Finding and sticking with one health professional you can trust is an important part of health care. With the move to a more team-based approach in many health services, is this still possible and what are the implications for long-term relationships? How is the tension between quick access to health care when needed (or wanted) consistent with patient-health professional relationships and continuity of care?
Traditionally, in those countries that have a strong primary care system, the general practitioner (GP) or family physician has been the health professional with whom to maintain a relationship over time.
I was a GP in England in the same general practice for 16 years with several of my GP partners working there for over 30 years. The paper medical records went back for some patients to the early part of the 20thcentury. A high proportion of our elderly patients had lived in the practice area all their lives. Of course, with a patient population of 18000 amongst 8-10 doctors I could not know everyone who consulted or that I visited when on-call. Patients tended to be loyal to ‘their’ GP but had the option of seeing another GP, or practice nurse, as necessary, particularly when theirs was away from the practice. The continuity was good.
Continuity of care has been defined in 1985 as ‘care from one doctor, usually spanning an extended time and more than one episode of illness’. There are several reasons why such continuity is difficult to achieve in the 21st century. Many consumers and doctors are more mobile, moving from place to place and job to job. It is unusual for GPs to provide 24-hour care to their patients, for work-life balance and safety reasons.
Team-based care recognises that a doctor may not be the most appropriate person for the patient for each episode of care. Continuity is perhaps best reconsidered as ‘care from one team of health professionals…’ To work, and avoid fragmentation of care, this means that patient records are comprehensive, up-to-date, understandable by all and accessible when required. Patients need to be helped to understand the role of each health professional and be advised, as necessary, who is most appropriate for the problem/condition. This of course does depend on the health system and any cost to the patient.
Where possible, within the constraints of modern primary care, patients should be able to see the health professional of their choice. This will be difficult if the patient needs a same day appointment, but again the patient records should be helpful.
In the UK patient records are transferred when a registered patient moves from one general practice to another. In other countries, records may remain with a practice or practitioner until requested by another practitioner.
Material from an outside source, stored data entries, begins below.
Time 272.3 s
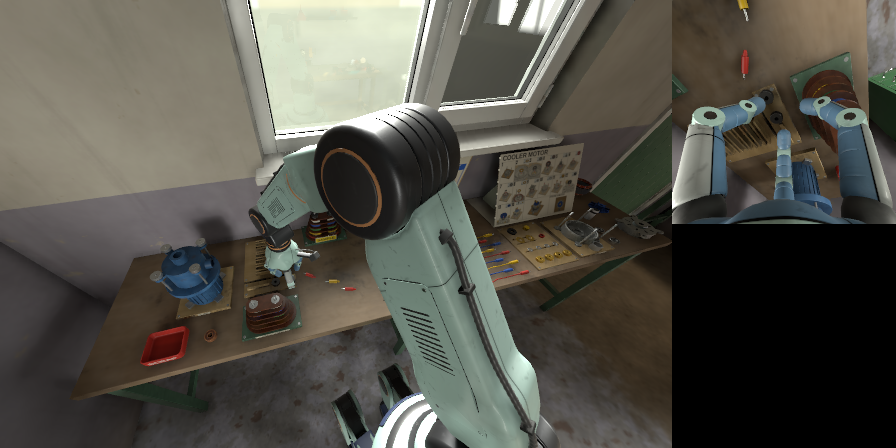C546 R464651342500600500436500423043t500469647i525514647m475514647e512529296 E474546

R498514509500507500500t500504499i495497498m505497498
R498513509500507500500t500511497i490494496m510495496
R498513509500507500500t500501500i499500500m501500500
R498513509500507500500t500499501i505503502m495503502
The move to electronic records that are stored in a more central (cloud-based) system than a practice’s database help with continuity. Patient-held records and patient portals also contribute to a comprehensive picture of a person’s health history.
There is a wealth of evidence that indicates continuity of care in general practice is linked to higher patient satisfaction, improved medicine taking and lower numbers of hospital visits.2 A recent review concludes that patient-doctor continuity is also associated with significant reductions in mortality in different populations and healthcare systems.
Continuity of care is aspirational in many healthcare settings and communities. It is perhaps possible as one or more of the types of continuity described below. For both consumer and health professional, there will be a mix of very short, short and longer-term relationships.
Longitudinal (care over time) by one professional or one team
Personal (care of an individual): nature and quality of interactions more important than the quantity
Informational continuity: information sharing amongst health professionals and the patient; high quality accessible records
Management continuity: a consistent and coherent approach to the management of a particular health condition but that is responsive to the patient’s needs and choices
Relational continuity: an ongoing therapeutic relationship between a patient and one or more professionals (in a team or wider collaboration)
 Freeman G. Priority given by doctors to continuity of care. Journal of the Royal College of General Practitioners 1985; 5: 423-426.
 Pereira Gray DJ, Sidaway-Lee K, White E, et al. Continuity of care with doctors—a matter of life and death? A systematic review of continuity of care and mortality. BMJOpen 2018; 8e021161. doi: 10.1136/bmjopen-2017-021161
 Haggerty JL, Reid RJ, Freeman GK et al. Continuity of care: a multidisciplinary review. BMJ 2003; 327: 1219-1221
 Thistlethwaite J, Morris P. The patient-doctor consultation in primary care. London: RCGP, 2006.